Bollywood and the Marketing of Dubious Virtue

Mindia
The Guardian‘s Michael Hann sees the "beginning of the end" of Bollywood in Actor Prepares, an acting school for aspiring Bollywood stars, located in Ealing, England. The school is a sign of the increasing globalization of the Bollywood brand, a process, Hann argues, that will destroy everything that is unique and appealing about the Bollywood cinema, at least for its British fans. Hann writes, "If Bollywood becomes self-conscious about its various cinematic formulae – including hammy acting, songs and extravagant scores – it risks losing its own appealing, if bizarre, cultural flavour."

For Hann, the Actor Prepares academy is indicative of this development because it will lend an air of legitimacy to film acting for Indian women. "Its long and illustrious history is peopled with gifted individuals who nonetheless suffered the stigma of a supposedly sleazy profession," Hann says. "Bollywood actresses, much like their counterparts on the English Victorian stage, have been looked down upon as women of dubious virtue."

But this only tells half of the story. Yes, in the early years of the Indian cinema actresses were stigmatized by their work on screen. In the 1920s, even prostitutes refused film roles, and the first major female star was an Australian named Mary Evans, who performed as Fearless Nadia in the 1930s and ’40s (interestingly, as an action hero). But after Independence the Indian cinema reflected the larger cultural divide between traditional Indian values and modernization. For Indian actresses this sometimes meant a wild discrepancy between their screen personas and their private lives, which were the subject of fervid tabloid interest. But even in their private lives female stars enjoyed far more latitude in their behavior than ordinary Indian woman. Nargis Dutt starred in the iconic nationalist film Mother India (1957) while conducting an open affair with her married producer. When that relationship collapsed, she married the actor who played her son in Mother India and, throughout the melodramas of her romantic life, maintained her sainted status as the filmic mother of India. Similarly, Smita Patil, the It Girl of the 1970s New Indian Cinema, was a heroine to India’s poor even as she slept with a variety of married men. Dubious virtue, then, was associated with modernization and the throwing off of the constraints of traditional culture.

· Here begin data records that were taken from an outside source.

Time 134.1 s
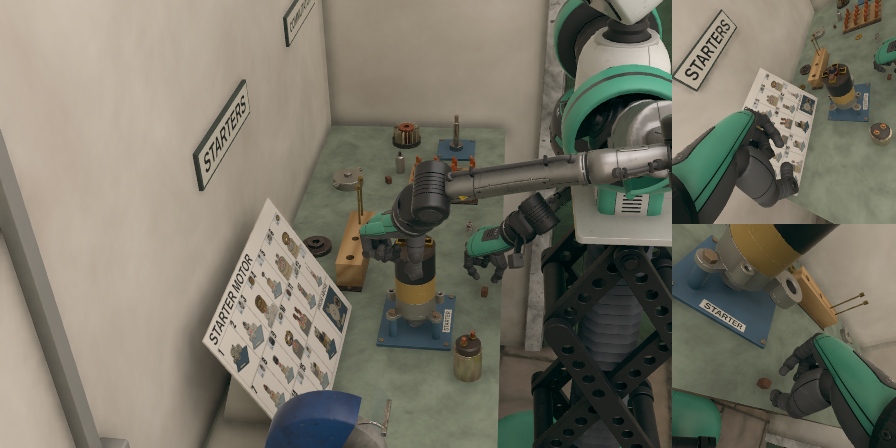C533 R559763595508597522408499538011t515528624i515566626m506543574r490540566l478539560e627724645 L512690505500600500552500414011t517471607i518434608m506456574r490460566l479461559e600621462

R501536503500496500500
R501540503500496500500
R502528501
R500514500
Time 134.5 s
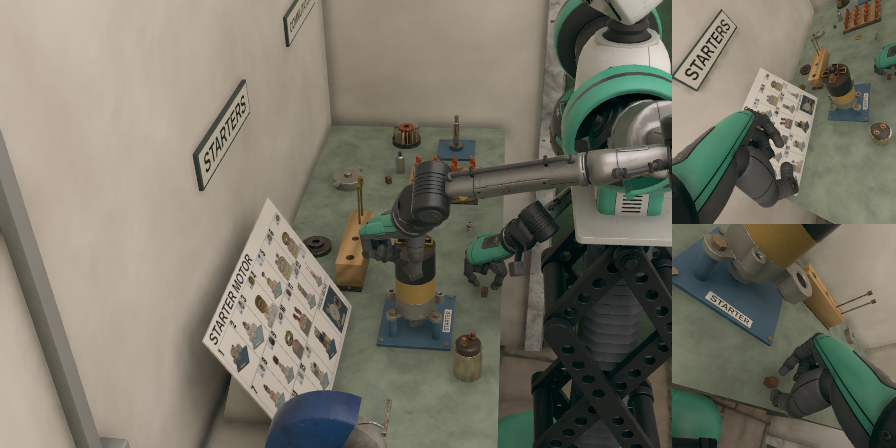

However, as Bollywood changes to reflect a globalized Indian economy, it’s left behind, to a certain degree, the older cultural dichotomy. Aishwarya Bachchan represents the chaste new breed of polished, export-ready Indian actresses, but even she’s had problems creating a crossover market. A few international stars aside, the globalization of Bollywood faces some structural problems beyond cleaning up its image overseas. It’s worth noting, in view of Hann’s fears about Bollywood losing its tawdry soul, that when Hollywood globalized in the 1980s, it became more like itself, not less. The Indian cinema developed its cinematic formulae to market itself to a polyglot, multi-cultural nation almost as diverse as the global market itself. Besides, as Hollywood proves with every new issue of People and Us, dubious virtue sells.